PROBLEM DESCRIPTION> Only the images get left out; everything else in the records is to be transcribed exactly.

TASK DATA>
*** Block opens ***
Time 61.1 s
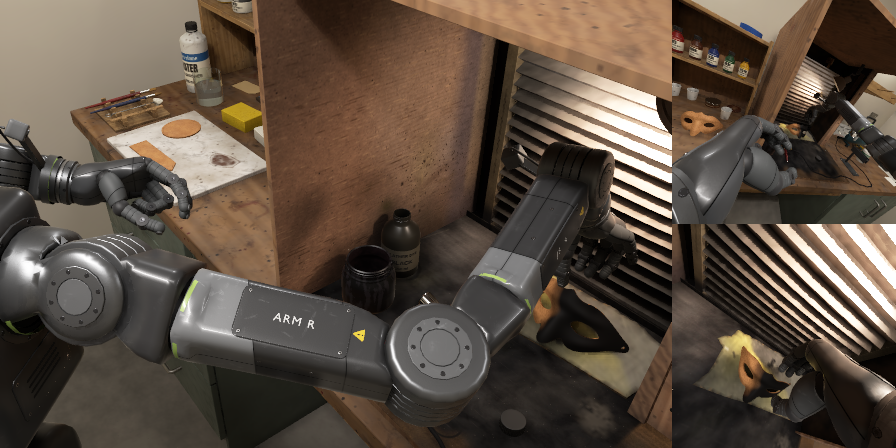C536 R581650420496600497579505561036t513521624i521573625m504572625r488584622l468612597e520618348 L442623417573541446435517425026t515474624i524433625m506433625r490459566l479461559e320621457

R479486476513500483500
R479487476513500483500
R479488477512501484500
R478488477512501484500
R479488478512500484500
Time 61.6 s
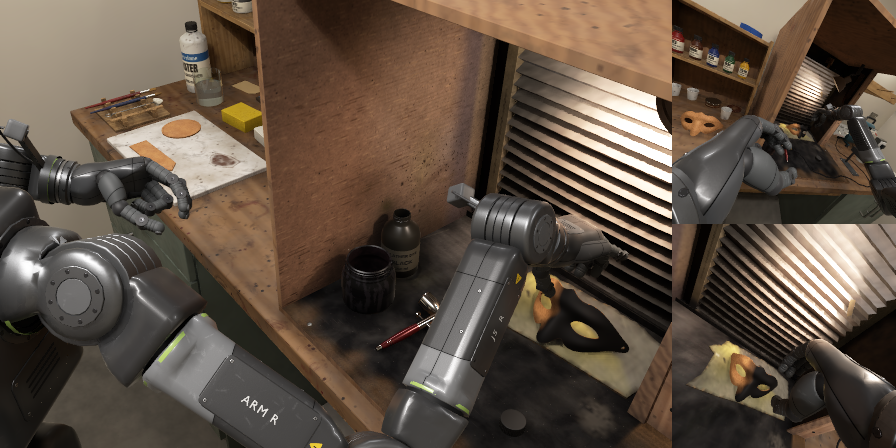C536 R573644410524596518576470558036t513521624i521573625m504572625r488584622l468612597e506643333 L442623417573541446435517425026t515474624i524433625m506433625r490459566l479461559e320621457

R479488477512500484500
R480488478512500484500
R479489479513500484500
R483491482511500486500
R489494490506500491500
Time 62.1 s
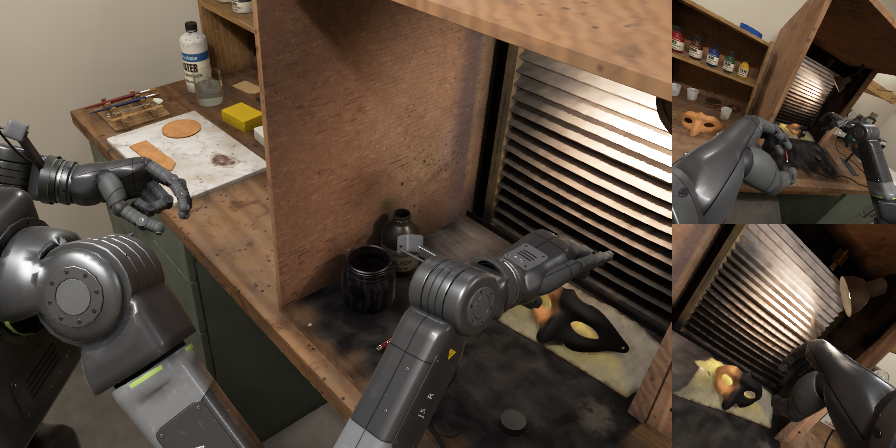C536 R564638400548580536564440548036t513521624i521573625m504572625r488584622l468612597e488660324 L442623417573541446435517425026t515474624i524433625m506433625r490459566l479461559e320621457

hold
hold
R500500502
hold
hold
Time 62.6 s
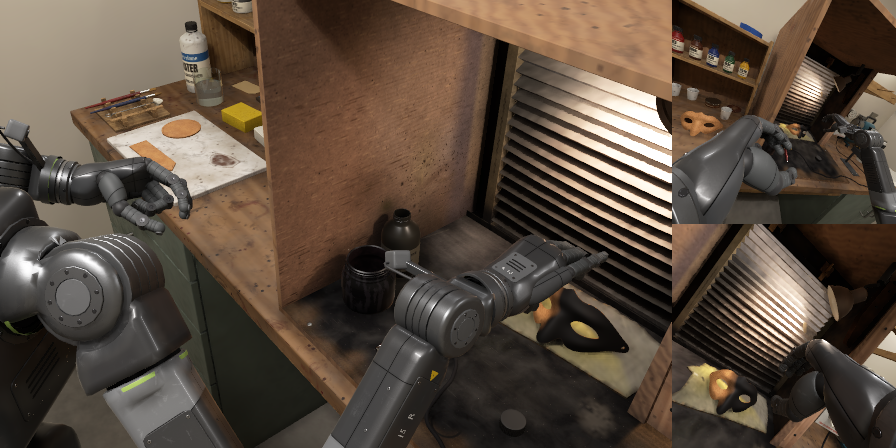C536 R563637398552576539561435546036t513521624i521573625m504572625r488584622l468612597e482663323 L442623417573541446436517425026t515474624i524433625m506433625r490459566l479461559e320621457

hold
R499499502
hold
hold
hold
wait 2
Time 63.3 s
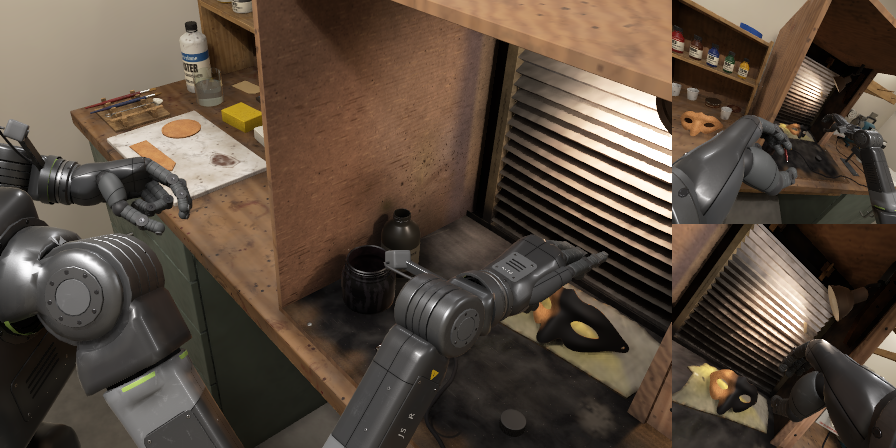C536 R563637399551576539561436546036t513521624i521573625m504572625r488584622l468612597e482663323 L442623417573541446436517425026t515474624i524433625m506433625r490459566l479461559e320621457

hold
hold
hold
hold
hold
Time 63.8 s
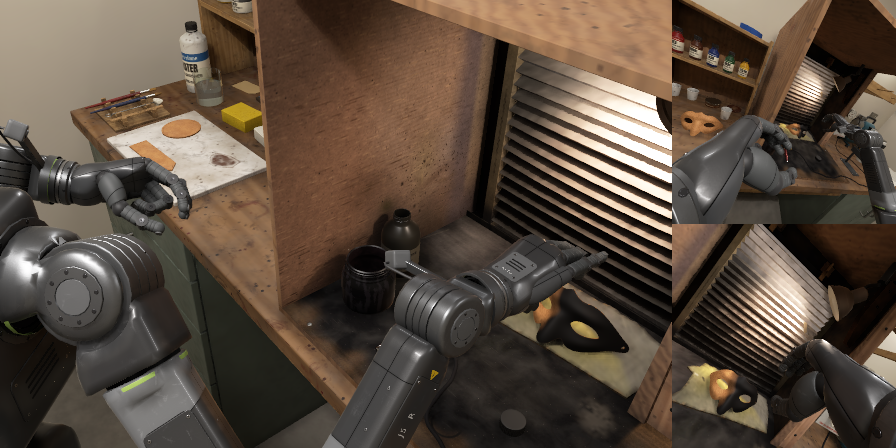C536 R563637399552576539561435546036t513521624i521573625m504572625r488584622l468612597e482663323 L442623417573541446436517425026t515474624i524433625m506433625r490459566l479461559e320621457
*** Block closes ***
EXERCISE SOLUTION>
Time 61.1 s
C536 R581650420496600497579505561036t513521624i521573625m504572625r488584622l468612597e520618348 L442623417573541446435517425026t515474624i524433625m506433625r490459566l479461559e320621457

R479486476513500483500
R479487476513500483500
R479488477512501484500
R478488477512501484500
R479488478512500484500
Time 61.6 s
C536 R573644410524596518576470558036t513521624i521573625m504572625r488584622l468612597e506643333 L442623417573541446435517425026t515474624i524433625m506433625r490459566l479461559e320621457

R479488477512500484500
R480488478512500484500
R479489479513500484500
R483491482511500486500
R489494490506500491500
Time 62.1 s
C536 R564638400548580536564440548036t513521624i521573625m504572625r488584622l468612597e488660324 L442623417573541446435517425026t515474624i524433625m506433625r490459566l479461559e320621457

hold
hold
R500500502
hold
hold
Time 62.6 s
C536 R563637398552576539561435546036t513521624i521573625m504572625r488584622l468612597e482663323 L442623417573541446436517425026t515474624i524433625m506433625r490459566l479461559e320621457

hold
R499499502
hold
hold
hold
wait 2
Time 63.3 s
C536 R563637399551576539561436546036t513521624i521573625m504572625r488584622l468612597e482663323 L442623417573541446436517425026t515474624i524433625m506433625r490459566l479461559e320621457

hold
hold
hold
hold
hold
Time 63.8 s
C536 R563637399552576539561435546036t513521624i521573625m504572625r488584622l468612597e482663323 L442623417573541446436517425026t515474624i524433625m506433625r490459566l479461559e320621457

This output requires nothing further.